Un autre indicateur de l’activité globale est la concentration de dioxyde d’azote dans l’air, affectée par les activités de production, de transport routier et de chauffage des bâtiments. Le retour à la normale apparaît lent en France, en Espagne et en Italie. Au cours de la première semaine de juin, la baisse de cette concentration était de 32 % en France par rapport à la moyenne sur 2016-2019 (après une baisse de 35 % fin mai), de 34 % en Italie (après 38 %) et de 36 % en Espagne (après 44 %). En Allemagne, les émissions sont également en retrait de 32 %. Pour le Royaume-Uni, l’écart est de 40 %. Le lent redémarrage de l’industrie et le maintien du télétravail expliqueraient ces faibles émissions de CO2. En revanche, en Chine, à partir de fin avril et début mai, les émissions et la concentration de l’air en dioxyde d’azote ont dépassé leurs niveaux de la même date en 2019, et elles continuent de croître.
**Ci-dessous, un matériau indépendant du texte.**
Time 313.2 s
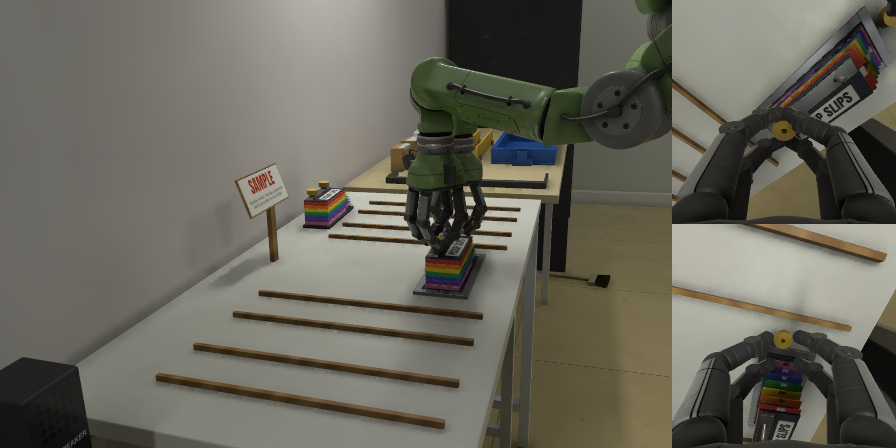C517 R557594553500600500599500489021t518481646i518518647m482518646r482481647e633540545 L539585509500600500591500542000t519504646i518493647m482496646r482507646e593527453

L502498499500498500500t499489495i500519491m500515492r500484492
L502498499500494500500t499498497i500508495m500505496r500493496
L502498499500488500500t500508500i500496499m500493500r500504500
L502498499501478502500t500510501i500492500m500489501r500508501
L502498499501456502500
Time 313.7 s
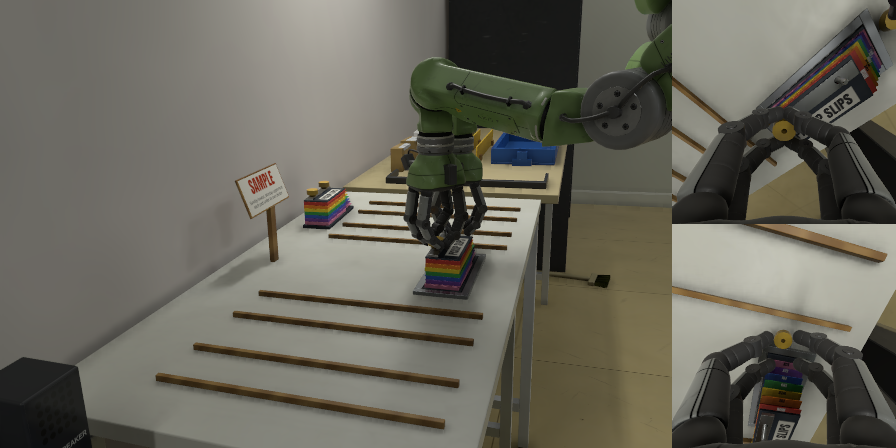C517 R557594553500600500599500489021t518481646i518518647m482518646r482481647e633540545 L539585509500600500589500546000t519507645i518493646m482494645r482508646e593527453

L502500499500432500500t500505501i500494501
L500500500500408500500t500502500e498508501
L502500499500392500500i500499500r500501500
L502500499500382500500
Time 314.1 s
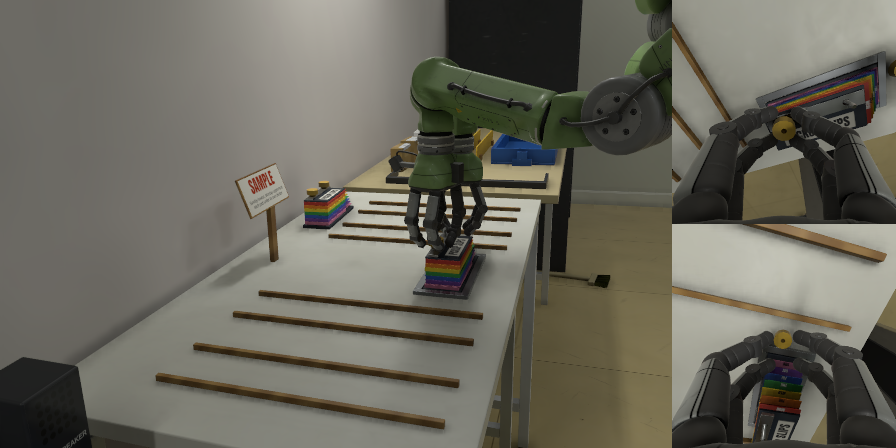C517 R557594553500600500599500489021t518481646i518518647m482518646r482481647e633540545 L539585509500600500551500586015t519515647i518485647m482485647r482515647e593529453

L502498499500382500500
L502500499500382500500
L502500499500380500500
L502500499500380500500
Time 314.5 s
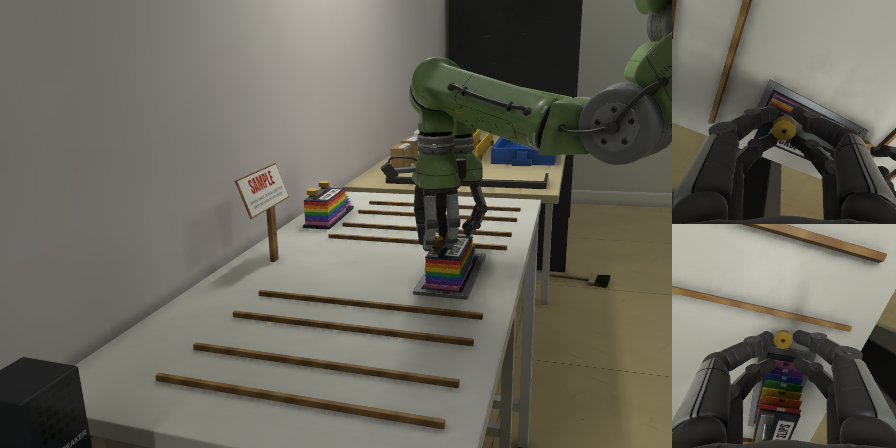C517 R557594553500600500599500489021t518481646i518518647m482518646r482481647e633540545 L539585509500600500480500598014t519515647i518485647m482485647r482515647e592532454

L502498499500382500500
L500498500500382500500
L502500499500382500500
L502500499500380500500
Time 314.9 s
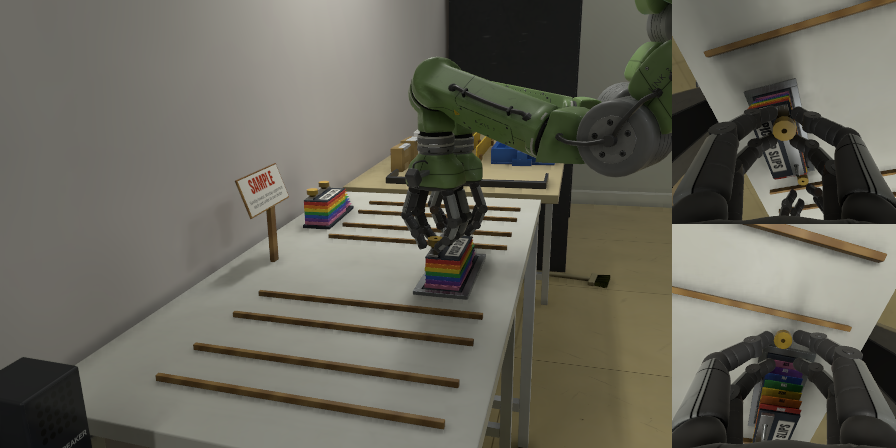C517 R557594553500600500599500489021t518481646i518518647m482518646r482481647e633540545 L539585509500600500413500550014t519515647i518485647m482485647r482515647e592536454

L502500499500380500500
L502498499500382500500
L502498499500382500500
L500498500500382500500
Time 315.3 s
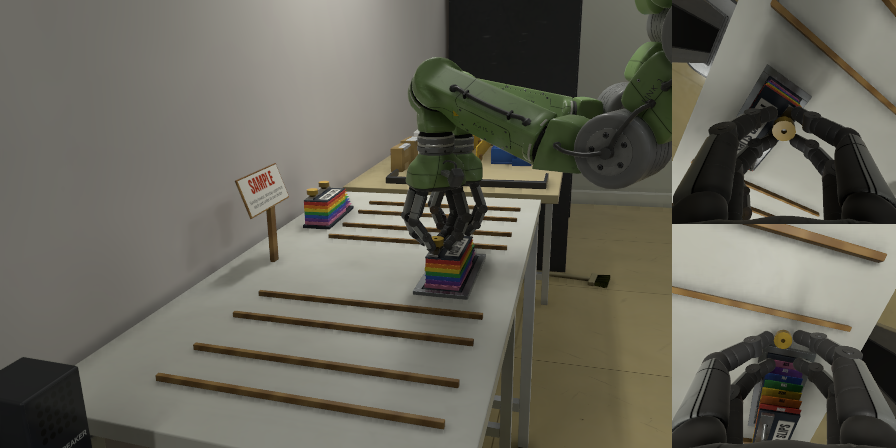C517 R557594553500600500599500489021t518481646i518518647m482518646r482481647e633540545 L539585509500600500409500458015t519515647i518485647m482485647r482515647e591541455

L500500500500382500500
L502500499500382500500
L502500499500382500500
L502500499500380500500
Les déplacements sont toujours en retrait par rapport à leur niveau normal. Selon l’indicateur Google Maps Mobility, la fréquentation des transports publics en France était inférieure de 37 % début juin à celle de la période de référence du 3 janvier au 6 février 2020, soit une hausse par rapport à mi-mai, où elle se trouvait inférieure de 43 %. En Italie et en Espagne, cette moindre fréquentation est de l’ordre de -40 %. Au Royaume-Uni, la baisse reste marquée (-56 %). Aux États-Unis, la fréquentation des transports publics augmente légèrement, restant néanmoins inférieure d’environ un tiers à son niveau habituel. Enfin, l’indice TomTom de congestion routière dans les principales villes européennes témoigne d’un retour de l’usage de la voiture. En Allemagne, cet indice traduit un retour à une situation quasi normale (-3 % par rapport à 2019 pour la première semaine de juin). En France, le rebond est net, avec un indice de congestion début juin inférieur de 13 % à celui de 2019, après une baisse près de -26 % mi-mai et de -61 % début mai. Le trafic routier est, en revanche, bas aux États-Unis, inférieur de 78 % à ses niveaux de 2019, ainsi qu’au Royaume-Uni, où l’indice de congestion est inférieur de 65 %.